Another thing I would be concerned about is the TPS. On OBD2 at least, the TPS plays a part in fuel injection rate. If you had to open the throttle more it seems like the ECU would want to dump in more fuel.

There are two reason why this works. One is that the higher the gear, the lower the frictional losses. By getting to 5th quickly, the total number of engine revolutions is reduced, with a corresponding reduction in frictional losses. The second reason is pumping losses. This is the work done to force air past a partially closed throttle plate. The more closed the throttle is, the higher the losses. Accelerating quickly reduces throttle losses, because the throttle is open. In addition, engine speed is lower in fifth, so to generate the same amount of power, you have a larger throttle opening (and hence lower throttle losses) - this is another reason to get to higher gears as quickly as possible.
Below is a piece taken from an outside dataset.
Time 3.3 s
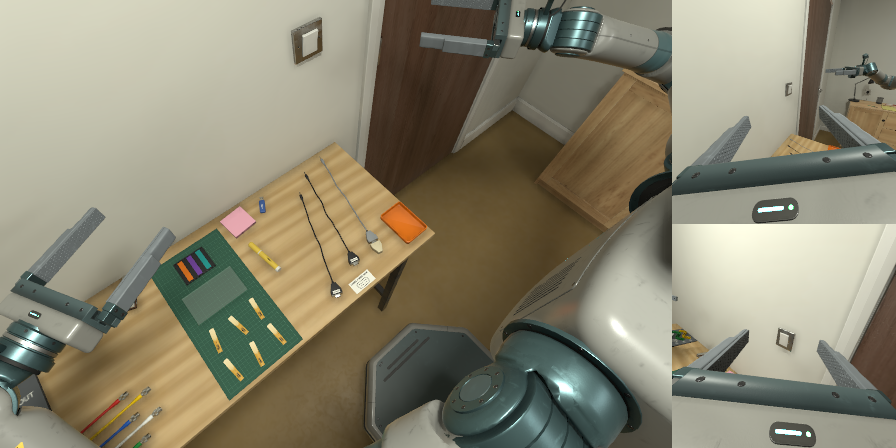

The best fuel economy is gained by a combination of the gas petal to the floor with shifts at as low an rpm as possible to sustain your desired acceleration. This ensures a fully open throttle during the entire acceleration event and gets you out of the lower gears as quickly as possible, for lower frictional losses.

Taken from insight central, a slight description of throttle position and frictional losses, I will try to find something better.

Perhaps this is part of the reason behind the smaller diameter throttle body on the D15Z1, 40mm vs 56mm I think?

I am in agreement, but the manifold is also vastly different to suit that so it's not just the smaller TB. I'd say a D15Z1 IM/TB would be quite a good FE upgrade, considering the way it is designed with the resonance and all that that Bunger explained.

if you ever go to a CX/VX/HF intake manifold be sure to get a different intake hose as well as air box top. The smaller bore TB requires a different intake hose.

Lucky for me I found on in a CRX HF a few months back and have been saving it for my engine swap.

There are two reason why this works. One is that the higher the gear, the lower the frictional losses. By getting to 5th quickly, the total number of engine revolutions is reduced, with a corresponding reduction in frictional losses. The second reason is pumping losses. This is the work done to force air past a partially closed throttle plate. The more closed the throttle is, the higher the losses. Accelerating quickly reduces throttle losses, because the throttle is open. In addition, engine speed is lower in fifth, so to generate the same amount of power, you have a larger throttle opening (and hence lower throttle losses) - this is another reason to get to higher gears as quickly as possible.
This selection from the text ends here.